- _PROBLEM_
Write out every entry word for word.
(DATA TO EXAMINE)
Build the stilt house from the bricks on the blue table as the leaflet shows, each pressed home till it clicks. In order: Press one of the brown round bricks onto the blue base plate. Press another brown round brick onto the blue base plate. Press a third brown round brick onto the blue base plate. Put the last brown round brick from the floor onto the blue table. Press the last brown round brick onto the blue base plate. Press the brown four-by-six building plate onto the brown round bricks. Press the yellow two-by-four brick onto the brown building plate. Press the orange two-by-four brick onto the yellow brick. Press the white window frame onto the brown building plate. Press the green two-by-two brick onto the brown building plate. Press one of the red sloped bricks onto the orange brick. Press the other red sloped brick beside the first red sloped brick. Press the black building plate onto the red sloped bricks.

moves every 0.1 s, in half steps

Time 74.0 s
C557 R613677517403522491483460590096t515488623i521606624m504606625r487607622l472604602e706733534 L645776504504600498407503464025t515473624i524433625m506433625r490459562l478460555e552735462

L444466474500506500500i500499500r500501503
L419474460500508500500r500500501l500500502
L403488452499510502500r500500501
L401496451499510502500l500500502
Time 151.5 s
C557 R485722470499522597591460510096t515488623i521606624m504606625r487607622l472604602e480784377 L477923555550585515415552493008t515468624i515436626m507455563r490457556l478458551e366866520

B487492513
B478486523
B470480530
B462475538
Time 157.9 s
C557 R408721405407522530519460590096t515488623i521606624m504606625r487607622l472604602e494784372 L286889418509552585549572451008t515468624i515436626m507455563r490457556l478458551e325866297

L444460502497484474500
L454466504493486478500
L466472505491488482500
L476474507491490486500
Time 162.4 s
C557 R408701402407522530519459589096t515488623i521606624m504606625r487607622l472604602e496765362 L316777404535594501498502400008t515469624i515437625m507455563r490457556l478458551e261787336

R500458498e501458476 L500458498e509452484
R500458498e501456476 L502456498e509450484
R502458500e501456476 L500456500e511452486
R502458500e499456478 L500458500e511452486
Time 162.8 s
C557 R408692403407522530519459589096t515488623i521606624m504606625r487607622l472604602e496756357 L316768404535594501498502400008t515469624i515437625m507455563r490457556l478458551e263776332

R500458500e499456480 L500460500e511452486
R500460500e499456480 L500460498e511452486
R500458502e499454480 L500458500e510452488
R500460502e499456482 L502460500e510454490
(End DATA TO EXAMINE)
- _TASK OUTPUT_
Build the stilt house from the bricks on the blue table as the leaflet shows, each pressed home till it clicks. In order: Press one of the brown round bricks onto the blue base plate. Press another brown round brick onto the blue base plate. Press a third brown round brick onto the blue base plate. Put the last brown round brick from the floor onto the blue table. Press the last brown round brick onto the blue base plate. Press the brown four-by-six building plate onto the brown round bricks. Press the yellow two-by-four brick onto the brown building plate. Press the orange two-by-four brick onto the yellow brick. Press the white window frame onto the brown building plate. Press the green two-by-two brick onto the brown building plate. Press one of the red sloped bricks onto the orange brick. Press the other red sloped brick beside the first red sloped brick. Press the black building plate onto the red sloped bricks.

moves every 0.1 s, in half steps

Time 74.0 s
C557 R613677517403522491483460590096t515488623i521606624m504606625r487607622l472604602e706733534 L645776504504600498407503464025t515473624i524433625m506433625r490459562l478460555e552735462

L444466474500506500500i500499500r500501503
L419474460500508500500r500500501l500500502
L403488452499510502500r500500501
L401496451499510502500l500500502
Time 151.5 s
C557 R485722470499522597591460510096t515488623i521606624m504606625r487607622l472604602e480784377 L477923555550585515415552493008t515468624i515436626m507455563r490457556l478458551e366866520

B487492513
B478486523
B470480530
B462475538
Time 157.9 s
C557 R408721405407522530519460590096t515488623i521606624m504606625r487607622l472604602e494784372 L286889418509552585549572451008t515468624i515436626m507455563r490457556l478458551e325866297

L444460502497484474500
L454466504493486478500
L466472505491488482500
L476474507491490486500
Time 162.4 s
C557 R408701402407522530519459589096t515488623i521606624m504606625r487607622l472604602e496765362 L316777404535594501498502400008t515469624i515437625m507455563r490457556l478458551e261787336

R500458498e501458476 L500458498e509452484
R500458498e501456476 L502456498e509450484
R502458500e501456476 L500456500e511452486
R502458500e499456478 L500458500e511452486
Time 162.8 s
C557 R408692403407522530519459589096t515488623i521606624m504606625r487607622l472604602e496756357 L316768404535594501498502400008t515469624i515437625m507455563r490457556l478458551e263776332

R500458500e499456480 L500460500e511452486
R500460500e499456480 L500460498e511452486
R500458502e499454480 L500458500e510452488
R500460502e499456482 L502460500e510454490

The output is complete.